Tapping the Ultra-Pure Potential in Wastewater
As director of engineering John Monk notes, clean water “is critical to our ability to make microelectronics. It is used for all wet processing, working with acidic or basic chemicals, etching materials and, in some cases, depositing materials such as when plating metal.” The use of UPW makes it possible for ATL to create some of the world’s most advanced microelectronics, including key technology infrastructure for projects such as the James Webb Space Telescope and the APG-81 and APG-83 radars.
But “clean” isn’t enough; water must be ultra purified to remove any trace of chemical or mineral contamination. To streamline the process and ensure UPW is always available on-demand, Northrop Grumman recently replaced an on-site deionization plant capable of treating municipally supplied water and turning it into UPW. However, as production output ramped up, so did the amount of potable water used and the amount of wastewater created. To help improve efficiency and reduce total potable water usage, Facilities, Environmental Health and Safety (EHS), and UPW plant operators and engineers began looking for ways to reduce water consumption without impacting operational throughput. The solution? Resource repurposing.
Water, Water Everywhere
Water is water, right? Not quite. In the case of potable drinking water, dissolved minerals and chemicals are absorbed by humans to benefit bodily functions. In the case of microelectronics manufacturing, those same organic and inorganic materials can create critical defects or unexpected electric currents that render the products being made unreliable at best and useless at worst.

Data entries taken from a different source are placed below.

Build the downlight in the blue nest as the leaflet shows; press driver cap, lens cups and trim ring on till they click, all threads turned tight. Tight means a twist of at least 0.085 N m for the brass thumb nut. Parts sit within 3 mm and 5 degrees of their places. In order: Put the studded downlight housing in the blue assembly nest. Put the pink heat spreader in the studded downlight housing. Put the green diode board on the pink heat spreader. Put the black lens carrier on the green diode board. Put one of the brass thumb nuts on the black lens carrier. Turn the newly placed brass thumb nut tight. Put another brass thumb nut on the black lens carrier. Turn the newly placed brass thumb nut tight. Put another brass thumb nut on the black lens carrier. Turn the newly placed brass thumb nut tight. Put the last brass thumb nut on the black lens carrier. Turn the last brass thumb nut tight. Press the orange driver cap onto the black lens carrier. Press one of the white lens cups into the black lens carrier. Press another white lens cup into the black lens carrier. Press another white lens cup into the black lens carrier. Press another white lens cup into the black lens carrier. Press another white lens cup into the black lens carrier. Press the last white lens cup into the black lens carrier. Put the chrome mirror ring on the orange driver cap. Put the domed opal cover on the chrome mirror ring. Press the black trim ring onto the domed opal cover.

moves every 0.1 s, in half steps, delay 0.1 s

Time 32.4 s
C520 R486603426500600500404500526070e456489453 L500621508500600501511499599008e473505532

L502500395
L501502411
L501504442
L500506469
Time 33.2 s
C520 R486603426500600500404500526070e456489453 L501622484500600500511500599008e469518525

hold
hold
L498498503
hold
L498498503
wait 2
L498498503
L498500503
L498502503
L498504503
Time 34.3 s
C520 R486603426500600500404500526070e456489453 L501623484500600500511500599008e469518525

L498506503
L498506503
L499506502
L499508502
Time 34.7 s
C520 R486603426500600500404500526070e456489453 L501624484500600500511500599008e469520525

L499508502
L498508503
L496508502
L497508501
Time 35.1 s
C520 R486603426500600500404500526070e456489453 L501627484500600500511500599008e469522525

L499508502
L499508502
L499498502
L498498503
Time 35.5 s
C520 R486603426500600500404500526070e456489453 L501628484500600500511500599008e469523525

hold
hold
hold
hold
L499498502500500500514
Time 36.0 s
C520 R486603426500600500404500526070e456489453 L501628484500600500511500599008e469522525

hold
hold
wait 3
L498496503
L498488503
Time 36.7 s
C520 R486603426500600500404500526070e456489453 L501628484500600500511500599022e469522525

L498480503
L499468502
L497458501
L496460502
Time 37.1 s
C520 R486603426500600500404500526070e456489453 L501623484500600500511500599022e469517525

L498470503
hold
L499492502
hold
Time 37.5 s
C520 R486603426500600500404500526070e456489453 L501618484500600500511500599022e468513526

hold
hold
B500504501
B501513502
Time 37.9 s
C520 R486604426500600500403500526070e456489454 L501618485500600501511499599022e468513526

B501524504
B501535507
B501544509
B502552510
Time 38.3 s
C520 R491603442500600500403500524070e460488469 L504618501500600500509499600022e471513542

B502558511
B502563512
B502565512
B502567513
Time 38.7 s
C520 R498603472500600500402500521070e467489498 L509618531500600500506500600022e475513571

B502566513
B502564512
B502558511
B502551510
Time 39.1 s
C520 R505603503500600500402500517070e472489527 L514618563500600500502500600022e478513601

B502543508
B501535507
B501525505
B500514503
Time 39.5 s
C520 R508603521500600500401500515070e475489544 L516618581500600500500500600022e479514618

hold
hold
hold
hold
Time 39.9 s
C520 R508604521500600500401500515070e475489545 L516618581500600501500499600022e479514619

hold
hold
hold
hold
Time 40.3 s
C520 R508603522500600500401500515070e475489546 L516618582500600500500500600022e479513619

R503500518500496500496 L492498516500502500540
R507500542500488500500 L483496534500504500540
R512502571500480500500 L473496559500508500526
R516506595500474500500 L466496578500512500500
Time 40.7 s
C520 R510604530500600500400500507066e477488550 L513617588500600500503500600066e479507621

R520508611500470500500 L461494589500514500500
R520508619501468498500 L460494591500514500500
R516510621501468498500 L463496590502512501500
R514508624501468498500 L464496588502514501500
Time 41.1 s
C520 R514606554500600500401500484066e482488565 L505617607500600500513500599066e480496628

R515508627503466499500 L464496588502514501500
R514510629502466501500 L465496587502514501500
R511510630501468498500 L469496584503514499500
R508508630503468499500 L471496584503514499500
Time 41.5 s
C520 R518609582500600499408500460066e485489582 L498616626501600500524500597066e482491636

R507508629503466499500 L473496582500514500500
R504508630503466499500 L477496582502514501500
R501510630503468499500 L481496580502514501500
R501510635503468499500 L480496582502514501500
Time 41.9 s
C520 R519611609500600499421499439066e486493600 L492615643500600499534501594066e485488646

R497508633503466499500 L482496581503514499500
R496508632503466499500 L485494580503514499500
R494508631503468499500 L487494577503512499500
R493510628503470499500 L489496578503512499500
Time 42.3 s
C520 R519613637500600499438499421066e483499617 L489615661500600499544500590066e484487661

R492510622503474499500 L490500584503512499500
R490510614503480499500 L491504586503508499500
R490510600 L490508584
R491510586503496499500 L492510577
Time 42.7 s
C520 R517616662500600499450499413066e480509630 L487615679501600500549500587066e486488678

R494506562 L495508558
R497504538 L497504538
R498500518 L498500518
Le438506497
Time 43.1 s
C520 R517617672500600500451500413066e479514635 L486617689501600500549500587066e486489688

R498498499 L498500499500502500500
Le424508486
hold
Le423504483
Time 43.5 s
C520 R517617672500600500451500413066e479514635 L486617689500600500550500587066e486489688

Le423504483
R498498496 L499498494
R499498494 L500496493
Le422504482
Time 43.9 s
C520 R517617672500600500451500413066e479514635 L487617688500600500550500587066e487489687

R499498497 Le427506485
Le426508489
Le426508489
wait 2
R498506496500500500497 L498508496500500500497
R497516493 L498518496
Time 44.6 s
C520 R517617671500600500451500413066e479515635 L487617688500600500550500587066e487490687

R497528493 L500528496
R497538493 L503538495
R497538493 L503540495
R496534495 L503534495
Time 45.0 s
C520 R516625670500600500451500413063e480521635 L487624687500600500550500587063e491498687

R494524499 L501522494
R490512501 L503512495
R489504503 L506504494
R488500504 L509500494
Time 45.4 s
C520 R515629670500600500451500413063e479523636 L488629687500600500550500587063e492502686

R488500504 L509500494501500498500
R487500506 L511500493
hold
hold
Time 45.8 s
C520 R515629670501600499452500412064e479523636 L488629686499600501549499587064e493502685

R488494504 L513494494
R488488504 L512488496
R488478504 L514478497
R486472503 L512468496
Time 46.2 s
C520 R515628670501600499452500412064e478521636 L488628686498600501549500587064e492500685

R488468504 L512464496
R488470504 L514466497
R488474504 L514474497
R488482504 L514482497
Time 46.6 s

The same is also true in reverse. While Scientific American notes that the negative charge of water molecules in an ultra-pure state make them a “super cleaner” given their ability to capture even the tiniest specks of dirt or debris, UPW would be terrible as a thirst-quenching beverage since, as the SA piece puts it, “If you were to drink ultra-pure water, it would literally drink you back,” sucking out valuable chemicals from saliva. Not a great choice.
And just as consumed drinking water is converted into waste by the human body, so too is UPW as it is used in the manufacturing process and discharged to the local municipality. To help reduce total resource use, the EHS team first reached out to the deionization plant’s operations team and then, in 2016, contracted Stantec to conduct water use assessments. These were “designed to identify cost-effective water conservation measures and provide rough order of magnitude cost estimates for conceptual opportunities identified by Stantec and the site personnel,” according to environmental sustainability program lead Mike Ensor.
The results were clear: The greatest potential savings came from the addition of secondary treatment process that could repurpose used UPW as supply water for the deionization plant.
Reduce, Reuse, Repurpose
“When I suggested reusing the wastewater, they jumped on the idea,” said Lou Yannone, the plant’s chief engineer. But the path to repurposed UPW wasn’t easy. The original deionization plant was nearing its end of life in 2018, so the team decided to double up and combine the two efforts into a single new plant. However, as Monk notes, “It was critical that they proved to everybody that the water quality was still the same before we made any changeovers — and we are measuring some things in the parts per billion category.”
After confirming that the content of the repurposed and treated resource met or exceeded the original supply water quality, the team was free to move forward with redevelopment, but according to Yannone, “It was very, very high pressure because what we were doing could potentially shut down the labs, which was the last thing we wanted to do.”
The team decided on a phased approach that integrated pieces of the new system one by one to keep the old plant operating even as new infrastructure was built. Facilities engineering manager, Jack Leek noted the magnitude of this effort. “From research to design to demolition and implementation, the team leveraged a systems thinking approach to anticipate any and all impacts resulting from the multi-staged project.”
The project took more than two years from design to completion. “Every meeting, design review, equipment tie in, and control point was designed to ensure we continue to deliver the highest quality of water to the labs” said equipment engineer Jeff Shapanka. In April 2020 the new deionization plant and wastewater reuse system was fully operational. Today, ATL operates at almost a 50% reuse rate, meaning half of each gallon is repurposed and retreated for use in ATL.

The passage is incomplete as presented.